Agora, estamos prestes a repetir o mesmo erro. Um projeto de lei em trâmite no Congresso, de autoria da deputada Almerinda de Carvalho (PSB-RJ), cria o seguro-desemprego para a trabalhadora doméstica, direito já assegurado a outras categorias trabalhistas. Outro projeto, que aguarda decisão do Senado, muda a lei 5.859/72, para proibir que empregadores descontem gastos com alimentação e moradia do salário das domésticas.

São iniciativas que buscam melhorar a vida de 6 milhões de domésticas e diaristas. No entanto, o mais provável é que tenham o efeito contrário, e acabem por desestimular contratações e levar ao desemprego. A classe média, principal contratante de trabalhadores domésticos, está sufocada com mais impostos. É a principal vítima do aperto fiscal do governo, com o poder aquisitivo reduzido cada vez mais.

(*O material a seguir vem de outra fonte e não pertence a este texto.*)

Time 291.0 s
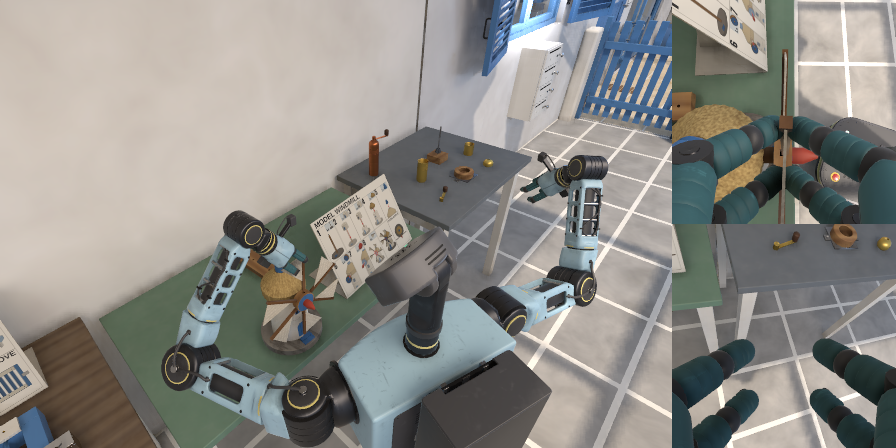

A tendência, em todos os segmentos econômicos, é de reduzir as obrigações trabalhistas, não de ampliá-las. O setor de Tecnologia da Informação, por exemplo, lidera uma campanha para trocar parte do salário dos funcionários por benefícios não-tributáveis. Outras empresas apostam na substituição do pagamento mensal por participação nos lucros, também para reduzir a tributação.

No meio dessa discussão por mais direitos, alguns políticos se esquecem da proteção básica que a Nação, os poderes públicos e a sociedade, deve para essa legião de brasileiras e brasileiros. É importante garantir às empregadas domésticas os direitos já existentes e muito pouco praticados no País. Afinal, dos 6 milhões de trabalhadores dessa categoria, apenas 1,5 milhão têm registro em carteira e contam com garantias legais: jornada máxima de oito horas diárias, um dia de folga por semana, licença-maternidade e férias remuneradas (o pagamento de FGTS é opcional).

Nesse cenário, o papel dos poderes Executivo e Legislativo não é de engessar a empregabilidade com a criação de mais leis trabalhistas, mas, ao contrário, de incentivar políticas de geração de emprego e renda e atrair novos investimentos para o País. Ou, ao menos, lutar para que as empregadas atuais possam ser tratadas como merecem e a lei garante. (A autora, Sylvia Romano, é advogada especializada em direito trabalhista)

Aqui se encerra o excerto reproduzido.